Articles » Life Tips

"To laugh often and much; to win the respect of intelligent people and the affection of children; to earn the appreciation of honest critics and endure the betrayal of false friends; to appreciate beauty, to find the best in others; to leave the world a little better; whether by a healthy child, a garden patch or a redeemed social condition; to know even one life has breathed easier because you have lived. This is the meaning of success."
- Ralph Waldo Emerson

Mission Possible


Corporations know that a focused mission statement is essential to success - and now people are catching on. A personal mission statement can help you pinpoint what's important in your life and serve as a kind of compass to guide your decisions. Most people find they learn a lot about themselves during the process of developing a mission statement, and often make realizations that certain areas in their life are being neglected. And, besides, making your mission statement can be fun!
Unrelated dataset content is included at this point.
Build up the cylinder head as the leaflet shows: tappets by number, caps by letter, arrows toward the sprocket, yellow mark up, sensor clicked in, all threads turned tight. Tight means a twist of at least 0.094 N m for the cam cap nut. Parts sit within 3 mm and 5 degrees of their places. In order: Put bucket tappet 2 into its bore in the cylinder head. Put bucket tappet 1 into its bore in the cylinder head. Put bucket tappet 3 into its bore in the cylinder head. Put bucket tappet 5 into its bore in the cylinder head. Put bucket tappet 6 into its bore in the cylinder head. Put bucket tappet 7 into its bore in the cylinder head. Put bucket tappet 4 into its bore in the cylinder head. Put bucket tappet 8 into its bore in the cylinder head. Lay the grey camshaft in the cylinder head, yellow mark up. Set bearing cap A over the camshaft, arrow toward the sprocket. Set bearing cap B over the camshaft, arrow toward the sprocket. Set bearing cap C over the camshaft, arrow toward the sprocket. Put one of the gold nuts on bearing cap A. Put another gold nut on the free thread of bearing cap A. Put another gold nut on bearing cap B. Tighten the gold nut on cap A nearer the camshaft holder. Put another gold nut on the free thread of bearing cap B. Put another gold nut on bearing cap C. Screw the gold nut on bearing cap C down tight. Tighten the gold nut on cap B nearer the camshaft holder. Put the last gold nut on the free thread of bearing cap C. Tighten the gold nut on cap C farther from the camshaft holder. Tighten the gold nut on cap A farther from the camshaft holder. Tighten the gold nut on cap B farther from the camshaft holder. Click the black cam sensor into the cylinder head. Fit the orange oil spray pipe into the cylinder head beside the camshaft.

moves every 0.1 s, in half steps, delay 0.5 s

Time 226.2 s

So get out a pen and paper and ask yourself the following questions:

  • What is important in my life?
  • What do I believe in?
  • What action am I taking to live what is important and what I believe in?
  • Try these exercises to help you come up with the answers:

  • Imagine what you would like your obituary to say (maybe a bit morbid, but can be very enlightening).
  • Describe your ideal day - what would you do, where would you be living, etc.
  • Once you have answered the questions to the best of your ability, use them to build your own mission statement. (Which can be, by the way, anywhere from one sentence to a page long.) It should include expressions of: how you wish to live, what you wish to accomplish and contribute, and who you want to be (the character strengths and qualities you wish to develop). You can write it on some fancy paper, include some applicable quotations and either keep it somewhere private or post it where you can be reminded daily. The most important thing is that you actually take action towards satisfying your "mission". Actions speak louder than words, right?